The whisker movement measurements (n = 5 for each group). (A) On still images, a sagittal midline was determined by extending a perpendicular line from the middle point of the medial angle of both eyes toward the nose. The rostrally open angle of the marked whiskers with the midline point was determined by selecting the base of the whiskers and the black marking about 1 cm distal on the whiskers. Representative measurements of the protraction and retraction angles on both sides at the baseline can be visualized. Arrows indicate the C1 whiskers on each side that were marked with a black marker, prior to the measurements. The contrast of the black color with the whiskers allowed for accurate quantification of the movements. (B) The percent recovery of the whisking amplitude from the initial week after the surgery to 6- and 12-week timepoints.

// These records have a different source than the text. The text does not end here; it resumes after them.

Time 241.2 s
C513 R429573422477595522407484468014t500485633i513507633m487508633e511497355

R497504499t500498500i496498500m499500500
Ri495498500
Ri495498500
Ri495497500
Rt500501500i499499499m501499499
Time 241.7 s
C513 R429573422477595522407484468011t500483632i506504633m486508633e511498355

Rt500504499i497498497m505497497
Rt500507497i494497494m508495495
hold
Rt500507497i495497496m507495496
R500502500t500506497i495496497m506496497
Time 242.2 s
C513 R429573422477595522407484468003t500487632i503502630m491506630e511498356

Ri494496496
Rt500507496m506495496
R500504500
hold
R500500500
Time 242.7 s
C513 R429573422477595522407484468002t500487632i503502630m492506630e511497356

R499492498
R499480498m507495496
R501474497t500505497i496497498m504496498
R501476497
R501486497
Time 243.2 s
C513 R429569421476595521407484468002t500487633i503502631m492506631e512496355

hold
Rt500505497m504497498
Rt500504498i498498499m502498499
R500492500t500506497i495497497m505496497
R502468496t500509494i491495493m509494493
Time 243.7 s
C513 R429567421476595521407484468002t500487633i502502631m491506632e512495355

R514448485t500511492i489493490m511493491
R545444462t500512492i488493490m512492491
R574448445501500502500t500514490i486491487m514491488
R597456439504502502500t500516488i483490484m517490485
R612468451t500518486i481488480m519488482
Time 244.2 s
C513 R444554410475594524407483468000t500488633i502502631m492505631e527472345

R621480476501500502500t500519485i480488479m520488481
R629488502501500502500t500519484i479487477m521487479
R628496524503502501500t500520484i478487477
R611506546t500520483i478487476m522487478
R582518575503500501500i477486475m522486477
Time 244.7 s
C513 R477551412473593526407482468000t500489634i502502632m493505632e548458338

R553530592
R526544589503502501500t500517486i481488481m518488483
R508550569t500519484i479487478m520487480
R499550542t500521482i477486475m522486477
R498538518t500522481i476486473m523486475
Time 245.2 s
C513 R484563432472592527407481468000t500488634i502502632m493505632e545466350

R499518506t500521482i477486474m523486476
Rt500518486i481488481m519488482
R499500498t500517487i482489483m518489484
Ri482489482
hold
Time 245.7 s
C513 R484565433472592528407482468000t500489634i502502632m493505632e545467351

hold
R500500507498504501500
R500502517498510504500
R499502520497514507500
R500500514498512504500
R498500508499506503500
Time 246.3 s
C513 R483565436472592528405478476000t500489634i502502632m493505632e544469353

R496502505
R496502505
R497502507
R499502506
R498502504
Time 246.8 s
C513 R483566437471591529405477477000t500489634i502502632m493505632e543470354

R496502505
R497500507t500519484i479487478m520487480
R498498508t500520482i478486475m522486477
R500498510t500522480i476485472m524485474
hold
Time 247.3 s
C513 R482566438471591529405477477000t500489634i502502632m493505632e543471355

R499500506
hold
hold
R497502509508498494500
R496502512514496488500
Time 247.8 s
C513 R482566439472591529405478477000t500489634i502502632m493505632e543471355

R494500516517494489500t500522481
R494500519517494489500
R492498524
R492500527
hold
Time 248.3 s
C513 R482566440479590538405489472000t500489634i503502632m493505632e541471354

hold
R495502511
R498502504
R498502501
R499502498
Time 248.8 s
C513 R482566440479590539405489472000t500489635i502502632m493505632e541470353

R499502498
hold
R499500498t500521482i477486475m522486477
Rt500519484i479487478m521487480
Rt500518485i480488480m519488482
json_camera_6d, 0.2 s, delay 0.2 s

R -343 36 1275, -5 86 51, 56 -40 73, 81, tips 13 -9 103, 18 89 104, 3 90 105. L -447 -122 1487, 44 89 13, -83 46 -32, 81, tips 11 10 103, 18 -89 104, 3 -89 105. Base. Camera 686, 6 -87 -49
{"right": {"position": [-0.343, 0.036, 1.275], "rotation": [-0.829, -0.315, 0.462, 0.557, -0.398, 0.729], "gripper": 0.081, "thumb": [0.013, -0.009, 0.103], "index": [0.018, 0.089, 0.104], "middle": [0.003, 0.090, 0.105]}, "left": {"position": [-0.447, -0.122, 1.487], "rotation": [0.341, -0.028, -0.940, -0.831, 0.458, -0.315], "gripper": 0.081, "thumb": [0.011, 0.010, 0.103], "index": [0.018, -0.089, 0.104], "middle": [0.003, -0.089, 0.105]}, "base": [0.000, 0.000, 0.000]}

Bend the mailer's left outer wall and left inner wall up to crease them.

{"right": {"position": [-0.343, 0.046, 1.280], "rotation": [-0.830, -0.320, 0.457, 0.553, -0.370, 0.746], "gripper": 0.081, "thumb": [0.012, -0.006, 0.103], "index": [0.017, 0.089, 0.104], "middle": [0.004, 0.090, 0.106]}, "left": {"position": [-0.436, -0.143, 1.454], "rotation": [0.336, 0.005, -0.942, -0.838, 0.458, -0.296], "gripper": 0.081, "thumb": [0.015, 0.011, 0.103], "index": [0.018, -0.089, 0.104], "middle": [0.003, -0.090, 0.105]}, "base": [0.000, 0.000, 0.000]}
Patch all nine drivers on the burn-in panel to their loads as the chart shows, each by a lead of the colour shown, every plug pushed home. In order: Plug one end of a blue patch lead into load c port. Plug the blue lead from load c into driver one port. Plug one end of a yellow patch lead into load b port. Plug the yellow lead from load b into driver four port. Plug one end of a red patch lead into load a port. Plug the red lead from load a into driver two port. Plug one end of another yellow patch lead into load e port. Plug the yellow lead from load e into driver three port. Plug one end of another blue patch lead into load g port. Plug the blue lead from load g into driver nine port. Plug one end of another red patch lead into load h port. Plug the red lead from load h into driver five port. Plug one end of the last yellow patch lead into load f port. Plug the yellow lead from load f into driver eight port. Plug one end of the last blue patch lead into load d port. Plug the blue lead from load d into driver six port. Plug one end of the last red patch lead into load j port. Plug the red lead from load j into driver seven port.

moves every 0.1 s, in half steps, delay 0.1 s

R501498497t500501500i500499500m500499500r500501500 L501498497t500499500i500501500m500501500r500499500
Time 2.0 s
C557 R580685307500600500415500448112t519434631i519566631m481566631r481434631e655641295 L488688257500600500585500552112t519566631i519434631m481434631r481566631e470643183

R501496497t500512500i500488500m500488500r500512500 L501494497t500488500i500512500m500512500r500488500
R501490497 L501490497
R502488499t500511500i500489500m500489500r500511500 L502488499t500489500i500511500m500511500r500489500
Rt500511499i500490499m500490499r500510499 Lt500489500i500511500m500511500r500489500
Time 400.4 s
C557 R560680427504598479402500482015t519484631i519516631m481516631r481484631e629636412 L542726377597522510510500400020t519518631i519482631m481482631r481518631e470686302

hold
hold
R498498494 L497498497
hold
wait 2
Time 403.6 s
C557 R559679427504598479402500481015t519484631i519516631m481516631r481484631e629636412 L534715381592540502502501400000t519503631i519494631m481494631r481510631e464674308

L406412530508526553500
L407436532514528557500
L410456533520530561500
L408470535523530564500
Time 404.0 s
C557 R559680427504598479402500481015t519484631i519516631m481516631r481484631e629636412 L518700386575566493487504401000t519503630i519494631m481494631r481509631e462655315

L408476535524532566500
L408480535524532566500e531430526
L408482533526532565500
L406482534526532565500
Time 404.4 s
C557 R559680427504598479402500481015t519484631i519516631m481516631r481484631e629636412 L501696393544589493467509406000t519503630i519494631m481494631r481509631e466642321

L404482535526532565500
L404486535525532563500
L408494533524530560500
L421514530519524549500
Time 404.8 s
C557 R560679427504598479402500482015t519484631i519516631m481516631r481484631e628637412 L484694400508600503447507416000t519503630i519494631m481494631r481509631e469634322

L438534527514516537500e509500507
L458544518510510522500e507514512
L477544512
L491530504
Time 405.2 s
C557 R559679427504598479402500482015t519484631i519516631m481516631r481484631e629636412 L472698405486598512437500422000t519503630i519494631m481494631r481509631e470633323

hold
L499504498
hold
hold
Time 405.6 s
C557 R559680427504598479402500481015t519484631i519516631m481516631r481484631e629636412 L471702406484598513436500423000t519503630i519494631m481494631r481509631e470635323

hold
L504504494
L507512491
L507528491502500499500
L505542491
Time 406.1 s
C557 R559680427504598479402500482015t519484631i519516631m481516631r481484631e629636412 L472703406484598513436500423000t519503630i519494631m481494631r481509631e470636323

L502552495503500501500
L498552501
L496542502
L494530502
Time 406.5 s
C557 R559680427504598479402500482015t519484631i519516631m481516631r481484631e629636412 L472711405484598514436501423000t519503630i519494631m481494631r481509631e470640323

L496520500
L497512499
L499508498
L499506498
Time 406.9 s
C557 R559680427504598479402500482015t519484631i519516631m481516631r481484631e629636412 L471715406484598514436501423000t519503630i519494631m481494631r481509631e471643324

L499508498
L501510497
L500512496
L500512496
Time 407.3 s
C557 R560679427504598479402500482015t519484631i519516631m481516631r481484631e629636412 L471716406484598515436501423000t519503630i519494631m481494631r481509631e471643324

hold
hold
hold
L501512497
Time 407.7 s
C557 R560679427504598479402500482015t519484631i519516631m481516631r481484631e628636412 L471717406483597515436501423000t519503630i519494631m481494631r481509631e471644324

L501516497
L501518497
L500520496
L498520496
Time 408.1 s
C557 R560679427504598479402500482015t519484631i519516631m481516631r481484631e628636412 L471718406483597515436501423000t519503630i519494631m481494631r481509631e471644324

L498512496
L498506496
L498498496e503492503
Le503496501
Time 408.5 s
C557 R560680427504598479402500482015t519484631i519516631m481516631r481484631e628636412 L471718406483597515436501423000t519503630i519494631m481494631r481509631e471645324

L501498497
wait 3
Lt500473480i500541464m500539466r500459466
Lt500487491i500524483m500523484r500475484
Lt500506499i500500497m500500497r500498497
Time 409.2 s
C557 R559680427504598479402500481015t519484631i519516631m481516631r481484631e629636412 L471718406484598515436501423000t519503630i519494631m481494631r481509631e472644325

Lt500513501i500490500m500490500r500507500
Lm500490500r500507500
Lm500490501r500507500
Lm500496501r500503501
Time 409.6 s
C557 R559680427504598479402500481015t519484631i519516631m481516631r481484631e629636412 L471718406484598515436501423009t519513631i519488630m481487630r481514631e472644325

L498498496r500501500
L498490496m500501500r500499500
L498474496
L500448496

A significant recovery was achieved in all groups after the surgery, while only the GDNF-guide group showed significant improvement at the 6-week timepoint. (C) The longitudinal recovery of both groups with two-point moving average. GDNF-guide group had the earliest peak and highest overall recovery. Error bars represent standard deviation. *p < 0.05, **p < 0.01, ***p < 0.001. ^ΔOne animal was not able to complete the whisking measurements. n.s., not significant.

Fig. 3.

CMAP measurements (n = 5 for each group). (A) At the endpoint, the buccal branch was exposed, and the custom-built electrode cuffs were placed distal to the nerve guide (star). Subdermal needle electrodes were placed into the vibrissal muscles on rows C and D. Scale bar: 1 cm. (B) Average representative waveforms of CMAP recorded from the whisker pads of rats in all experimental conditions. (C) The mean peak-to-peak amplitude of CMAP in all experimental conditions. Error bars represent standard error. ***p < 0.001. CMAP, compound muscle action potential.

Fig. 4.

Muscle fiber count analysis (n = 5 for each group). (A) Levator labii superioris muscles in the denervated sides in all three experimental conditions were stained with Gardner's Trichrome (top) and H&E (bottom). Note the prominent atrophy of the muscle fibers on the cut and repair and empty guide groups. Scale bar: 100 μm. (B) Regions of interest in each muscle were analyzed to identify the mean surface area of the fibers. GDNF-treated group had significantly higher mean muscle fiber diameter. Error bars represent standard error. *p < 0.05, ***p < 0.001. H&E, hematoxylin and eosin.

Fig. 5.

Immunofluorescence staining of the nerve samples (n = 3 for each group). (A) Samples were stained for NEFH (green) for axons, S100 (red) for Schwann cells, and DAPI (blue) for nuclei. Scale bars: 100 μm. (B) The GDNF treated group showed the highest axonal count versus others on the region distal to the injury. (C) The GDNF treated group showed the highest Schwann cell count on the region distal to the injury; however, the difference failed to reach statistical significance. (D) Compared with the proximal segments, the ratio of Schwann cells was significantly higher in the area distal to the injury in the GDNF-treated group. Error bars represent standard error. *p < 0.05, **p < 0.01, ***p < 0.001. DAPI, 4′,6-diamidino-2-phenylindole; NEFH, neurofilament heavy chain.